2. Theoretical Background

2.1. Waste Generation and Application in Pavement Engineering

Global e-waste production reached approximately 53.6 million tonnes (Mt) in 2019 alone, a notable 21% increase over the previous five years [38,39,40,41]. By 2030, this number is expected to increase significantly to 74 Mt, nearly tripling the 2014 levels in just 16 years. Because of its rapid rise, e-waste is now the home waste stream with the fastest rate of growth in the world [14,38]. Asia produced 24.9 Mt of e-waste in 2019, making it the top producer, according to regional statistics, as shown in Figure 1. Africa and Oceania ranked second and third, with 2.9 and 0.7 Mt, respectively, followed by the Americas (13.1 Mt) and Europe (12 Mt) [42,43,44]. As of 2022, only 22.3% of the world’s e-waste has been formally collected and recycled, indicating that recycling rates for this type of waste remain extremely low [45]. Approximately 82.6% (44.3 Mt) of the e-waste generated globally was not collected, whereas only 17.4% (9.3 Mt) was formally gathered and documented. The impacts of this unmanaged e-waste on human health and the environment vary across regions [42,46].
Even while international programmes such as the Basel Convention and Extended Producer Responsibility (EPR) are meant to improve e-waste governance, implementation is still lacking, especially in middle-income and low-income countries [14,47]. These records highlight the critical need for sustainable approaches to the management and valuation of e-waste, especially in engineering applications such as pavement technology, where the concept of the circular economy can have significant positive effects on the environment and the economy [6,44]. Recently, the construction industry has been paying increasing attention to the value-adding of these EWDMs, especially in the field of pavement engineering [48,49,50]. Asphalt pavement presents strategic potential for the utilisation of EWDMs to improve performance, help reduce greenhouse gas (GHG) emissions, manage waste, and conserve resources at the same time because of its large-scale application and high material demand.

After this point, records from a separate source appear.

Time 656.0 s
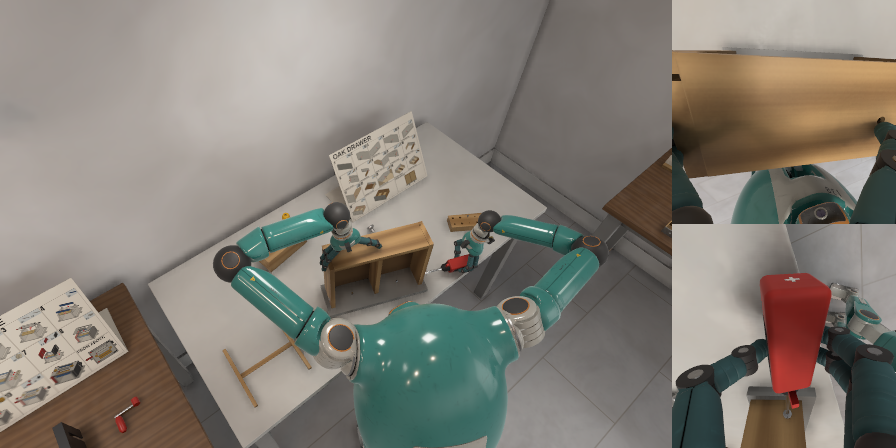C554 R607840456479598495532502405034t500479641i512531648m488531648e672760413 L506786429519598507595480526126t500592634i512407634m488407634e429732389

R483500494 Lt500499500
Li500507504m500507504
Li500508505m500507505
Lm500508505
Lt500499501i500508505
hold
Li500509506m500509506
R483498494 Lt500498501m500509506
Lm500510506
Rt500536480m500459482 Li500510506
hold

2.2. EWDM Application in Asphalt Pavement

EWDM incorporation into the asphalt pavement industry will address a number of sustainability issues [15,51]. First, it has been shown that modifying asphalt binders with waste plastics and polymers produced from electronic waste can improve rheological characteristics, rutting resistance, fatigue life, and durability in a variety of traffic and climate scenarios [52,53]. Additionally, the carbon footprint associated with asphalt binder manufacturing is reduced when EWDMs are used in place of virgin asphalt binder by reducing reliance on petroleum-based resources [53]. Furthermore, EWDMs can be diverted from landfills to create useful construction material alternatives, which reduce environmental contamination, ease land usage pressure, and encourage a circular economy [18,54]. Numerous methods of valorising and upcycling EWDMs in the asphalt industry have been investigated [50,55]. ABS, ABS-PC blends, HIPS, and polyethylene fractions are among the waste plastics recovered from e-waste streams that have been used as polymer modifiers in asphalt binders, showing enhanced stability and performance at high temperatures [50,55]. Waste printer toners, which are high in thermoplastics and carbon black, have been effectively integrated into warm mix and hot mix asphalt systems, providing advantages in terms of reduced emissions, increased workability, and energy savings [25,55,56]. Furthermore, whether the NMF of shredded printed circuit boards, which are generally abundant in thermosetting resins and fillers, can be used as fine aggregates or fillers to improve stiffness and moisture resistance has been investigated [11,57,58].
With the global shift towards sustainability, the upcycling of EWDMs in asphalt pavement engineering is in line with SDGs 9 (Industry, Innovation, and Infrastructure), 11 (Sustainable Cities and Communities), 12 (Responsible Consumption and Production), and 13 (Climate Action). The pavement sector also supports national and international decarbonisation goals and promotes research in sustainable materials science by using such circular economy practices [4,59]. Additionally, with increasing and encouraging laboratory results and pilot-scale studies with positive results related to EWDMs in the asphalt industry, a number of obstacles still exist [50,60]. Concerns about long-term performance, possible hazardous material leaching, regulatory ambiguities, and variations in the composition of e-waste feedstocks all call for more studies, standardisation initiatives, and cross-sectoral cooperation [26,61,62].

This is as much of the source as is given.